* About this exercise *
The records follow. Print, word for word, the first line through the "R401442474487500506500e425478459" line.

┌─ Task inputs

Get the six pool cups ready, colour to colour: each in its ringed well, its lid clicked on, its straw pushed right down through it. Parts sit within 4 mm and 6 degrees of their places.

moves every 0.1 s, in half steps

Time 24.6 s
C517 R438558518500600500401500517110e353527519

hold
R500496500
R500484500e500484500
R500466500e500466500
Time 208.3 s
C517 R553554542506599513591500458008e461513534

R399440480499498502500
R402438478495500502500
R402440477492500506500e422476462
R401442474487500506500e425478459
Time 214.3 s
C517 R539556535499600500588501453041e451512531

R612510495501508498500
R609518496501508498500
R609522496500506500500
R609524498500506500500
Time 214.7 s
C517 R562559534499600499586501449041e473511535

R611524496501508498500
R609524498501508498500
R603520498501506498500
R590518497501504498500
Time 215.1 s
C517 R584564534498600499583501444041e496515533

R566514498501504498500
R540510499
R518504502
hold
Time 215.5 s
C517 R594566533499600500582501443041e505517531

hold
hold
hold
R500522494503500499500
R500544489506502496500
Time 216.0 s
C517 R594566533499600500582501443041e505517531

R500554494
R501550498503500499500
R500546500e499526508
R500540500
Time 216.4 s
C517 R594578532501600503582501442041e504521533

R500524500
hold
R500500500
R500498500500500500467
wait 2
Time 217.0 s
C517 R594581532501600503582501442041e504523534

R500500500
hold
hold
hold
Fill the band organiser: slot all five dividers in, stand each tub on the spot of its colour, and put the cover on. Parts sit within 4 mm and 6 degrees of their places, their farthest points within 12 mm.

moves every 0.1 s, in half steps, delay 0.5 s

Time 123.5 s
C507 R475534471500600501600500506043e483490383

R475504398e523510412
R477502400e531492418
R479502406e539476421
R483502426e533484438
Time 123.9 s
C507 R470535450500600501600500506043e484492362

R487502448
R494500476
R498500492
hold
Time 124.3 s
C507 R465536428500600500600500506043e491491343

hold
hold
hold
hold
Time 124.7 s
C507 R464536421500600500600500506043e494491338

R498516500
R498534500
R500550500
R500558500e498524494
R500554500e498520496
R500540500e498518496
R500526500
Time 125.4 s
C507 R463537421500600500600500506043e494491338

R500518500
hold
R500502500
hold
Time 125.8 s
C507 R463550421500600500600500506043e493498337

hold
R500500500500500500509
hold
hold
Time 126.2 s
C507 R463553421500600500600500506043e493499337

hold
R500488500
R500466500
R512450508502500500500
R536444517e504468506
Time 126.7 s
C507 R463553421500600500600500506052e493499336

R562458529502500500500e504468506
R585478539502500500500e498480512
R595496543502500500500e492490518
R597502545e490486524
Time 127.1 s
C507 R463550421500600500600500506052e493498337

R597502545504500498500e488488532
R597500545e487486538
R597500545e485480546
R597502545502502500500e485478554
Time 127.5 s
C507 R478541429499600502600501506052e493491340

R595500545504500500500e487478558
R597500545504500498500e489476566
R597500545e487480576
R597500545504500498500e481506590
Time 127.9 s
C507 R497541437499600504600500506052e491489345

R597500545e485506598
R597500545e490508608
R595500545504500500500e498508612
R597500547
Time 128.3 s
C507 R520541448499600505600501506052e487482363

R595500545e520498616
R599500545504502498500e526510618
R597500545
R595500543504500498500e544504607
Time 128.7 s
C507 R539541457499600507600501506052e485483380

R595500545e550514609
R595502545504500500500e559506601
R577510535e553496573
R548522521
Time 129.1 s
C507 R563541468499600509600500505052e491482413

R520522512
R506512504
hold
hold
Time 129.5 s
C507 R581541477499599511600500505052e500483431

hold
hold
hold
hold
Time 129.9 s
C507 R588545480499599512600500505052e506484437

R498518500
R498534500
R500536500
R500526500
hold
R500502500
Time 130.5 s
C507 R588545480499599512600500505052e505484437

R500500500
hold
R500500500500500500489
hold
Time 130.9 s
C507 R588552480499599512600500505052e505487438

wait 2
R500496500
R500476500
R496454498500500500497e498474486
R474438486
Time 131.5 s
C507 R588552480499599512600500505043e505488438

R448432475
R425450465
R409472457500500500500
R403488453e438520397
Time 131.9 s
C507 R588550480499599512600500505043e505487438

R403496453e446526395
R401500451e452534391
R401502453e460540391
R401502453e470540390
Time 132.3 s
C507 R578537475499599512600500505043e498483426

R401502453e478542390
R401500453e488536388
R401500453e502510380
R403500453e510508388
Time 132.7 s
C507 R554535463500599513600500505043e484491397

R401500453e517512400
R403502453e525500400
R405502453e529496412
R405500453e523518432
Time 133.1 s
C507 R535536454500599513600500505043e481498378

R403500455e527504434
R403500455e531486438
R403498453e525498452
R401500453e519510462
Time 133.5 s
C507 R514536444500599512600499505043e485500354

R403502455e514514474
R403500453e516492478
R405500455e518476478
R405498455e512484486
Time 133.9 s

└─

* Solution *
Get the six pool cups ready, colour to colour: each in its ringed well, its lid clicked on, its straw pushed right down through it. Parts sit within 4 mm and 6 degrees of their places.

moves every 0.1 s, in half steps

Time 24.6 s
C517 R438558518500600500401500517110e353527519

hold
R500496500
R500484500e500484500
R500466500e500466500
Time 208.3 s
C517 R553554542506599513591500458008e461513534

R399440480499498502500
R402438478495500502500
R402440477492500506500e422476462
R401442474487500506500e425478459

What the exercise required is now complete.